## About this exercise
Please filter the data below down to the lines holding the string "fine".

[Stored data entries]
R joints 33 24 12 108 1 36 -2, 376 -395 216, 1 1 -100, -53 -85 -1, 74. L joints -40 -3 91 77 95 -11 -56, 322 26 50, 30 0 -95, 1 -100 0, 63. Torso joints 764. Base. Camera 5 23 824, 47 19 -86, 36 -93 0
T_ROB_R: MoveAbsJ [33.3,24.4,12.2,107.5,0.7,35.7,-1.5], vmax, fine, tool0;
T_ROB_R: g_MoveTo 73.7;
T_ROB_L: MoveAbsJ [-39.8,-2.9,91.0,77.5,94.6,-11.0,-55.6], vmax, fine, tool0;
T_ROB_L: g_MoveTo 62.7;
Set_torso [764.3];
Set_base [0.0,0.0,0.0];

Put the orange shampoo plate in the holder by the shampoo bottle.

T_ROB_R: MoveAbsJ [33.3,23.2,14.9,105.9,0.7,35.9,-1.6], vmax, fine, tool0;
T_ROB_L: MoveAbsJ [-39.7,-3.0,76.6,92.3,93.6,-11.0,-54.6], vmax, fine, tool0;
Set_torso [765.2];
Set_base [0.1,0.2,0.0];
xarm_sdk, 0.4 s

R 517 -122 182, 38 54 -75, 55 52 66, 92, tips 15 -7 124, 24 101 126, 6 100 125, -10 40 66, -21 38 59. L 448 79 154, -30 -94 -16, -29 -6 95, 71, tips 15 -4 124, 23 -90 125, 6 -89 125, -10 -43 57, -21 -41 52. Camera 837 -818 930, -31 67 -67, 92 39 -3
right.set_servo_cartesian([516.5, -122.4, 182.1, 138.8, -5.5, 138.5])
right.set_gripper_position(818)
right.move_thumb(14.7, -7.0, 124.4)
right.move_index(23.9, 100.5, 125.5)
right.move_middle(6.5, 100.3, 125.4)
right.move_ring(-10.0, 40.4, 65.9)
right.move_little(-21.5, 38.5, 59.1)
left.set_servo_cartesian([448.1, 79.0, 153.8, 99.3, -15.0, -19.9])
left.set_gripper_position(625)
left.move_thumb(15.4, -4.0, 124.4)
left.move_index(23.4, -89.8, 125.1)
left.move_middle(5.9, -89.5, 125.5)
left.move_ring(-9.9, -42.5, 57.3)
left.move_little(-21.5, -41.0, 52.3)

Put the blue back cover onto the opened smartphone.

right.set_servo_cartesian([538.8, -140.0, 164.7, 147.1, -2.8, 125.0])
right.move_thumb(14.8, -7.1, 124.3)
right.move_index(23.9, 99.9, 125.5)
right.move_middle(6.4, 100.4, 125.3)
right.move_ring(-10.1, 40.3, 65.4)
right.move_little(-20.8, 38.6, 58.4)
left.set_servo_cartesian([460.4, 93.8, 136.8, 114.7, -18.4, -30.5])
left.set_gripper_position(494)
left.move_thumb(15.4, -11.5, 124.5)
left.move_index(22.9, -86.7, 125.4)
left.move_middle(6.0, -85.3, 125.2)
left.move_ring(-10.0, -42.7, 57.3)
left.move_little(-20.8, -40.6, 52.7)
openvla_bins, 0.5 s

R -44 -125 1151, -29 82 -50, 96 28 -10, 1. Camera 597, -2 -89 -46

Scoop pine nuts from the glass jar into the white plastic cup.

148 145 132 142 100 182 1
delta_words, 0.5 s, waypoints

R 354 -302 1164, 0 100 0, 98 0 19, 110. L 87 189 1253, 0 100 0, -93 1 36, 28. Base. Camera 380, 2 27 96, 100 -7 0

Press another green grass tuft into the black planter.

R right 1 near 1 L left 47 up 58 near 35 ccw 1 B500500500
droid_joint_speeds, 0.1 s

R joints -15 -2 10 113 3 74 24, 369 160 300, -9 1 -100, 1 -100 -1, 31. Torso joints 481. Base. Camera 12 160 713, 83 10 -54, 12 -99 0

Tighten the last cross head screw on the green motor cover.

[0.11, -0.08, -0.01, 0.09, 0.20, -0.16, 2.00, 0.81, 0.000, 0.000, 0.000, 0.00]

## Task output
T_ROB_R: MoveAbsJ [33.3,24.4,12.2,107.5,0.7,35.7,-1.5], vmax, fine, tool0;
T_ROB_L: MoveAbsJ [-39.8,-2.9,91.0,77.5,94.6,-11.0,-55.6], vmax, fine, tool0;
T_ROB_R: MoveAbsJ [33.3,23.2,14.9,105.9,0.7,35.9,-1.6], vmax, fine, tool0;
T_ROB_L: MoveAbsJ [-39.7,-3.0,76.6,92.3,93.6,-11.0,-54.6], vmax, fine, tool0;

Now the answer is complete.